Of course, down the lengths of all these films, as in all films,
there are alternating stretches of slower and faster cutting, which can
sometimes be a bit difficult to make out on the Cinemetrics graphs. The higher
degree trendlines highlight these fluctuations to some extent, but are not
always completely successful in doing this. I can illustrate this problem with
the graph for *Ride Lonesome*, using the sixth degree and twelfth degree
trendlines.

The sixth degree trendline very approximately picks out the stretches of faster cutting from the beginning to 3 minutes, that from 25 minutes to 27 minutes, and the final stretch from 62 minutes to near the end of the film. But it completely misses the section of overall fast cutting from 7 minutes to 12 minutes, and from 38 minutes to 42 minutes. This is inevitable, as a sixth degree trendline can only have 3 maxima at the most, whereas there are at least 5 fairly clear stretches of faster cutting in the film. So let us see how the twelfth degree trendline, which can have six maxima, and five minima (or vice versa), does in this situation.
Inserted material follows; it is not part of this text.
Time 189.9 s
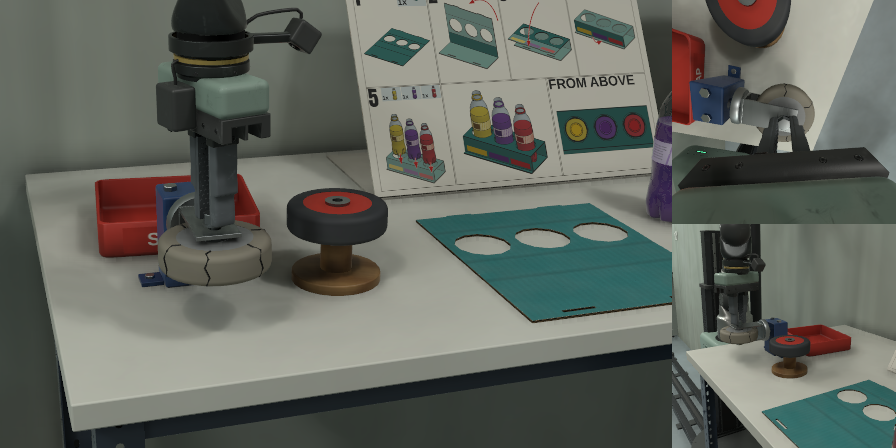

This looks a lot worse to me.

Now there *is* an alternative to trendlines for picking out the
changes in cutting speed throughout the length of a film, and this is the *moving
average. *This statistic was considered by Gunars Civjans and Yuri Tsivian
in the early days of Cinemetrics, but they did not develop it. I think it
should be reconsidered.

The usual moving
average is taken over a fixed number of quantities (shot lengths in our case)
prior to the point in question, but the appropriate form of moving average in
the case of Cinemetrics is the “centred moving average”. This takes the average shot length for a range starting a certain number of shots
before the point under consideration, and ending the same number of shots after
the point. Some tests suggest that a range of 20 shots works best; ten before,
and ten after the point for which you want the average. Applying this to the
shot length record for *Ride Lonesome* produces the following graph:

The graph is inverted from the Cinemetric perspective, because that is the easy way for me to do it with the graphing tools in spreadsheets. Here, the shot lengths are indicated by black lines, and the moving average is in green. The horizontal x-axis is calibrated in shots, not minutes and seconds. This graph can be given a smoother profile by taking a second centred moving average from it. In fact, the best result seems to come from taking a 10 shot centred moving average first, before then applying the 20 shot centred moving average. This procedure produces the graph below.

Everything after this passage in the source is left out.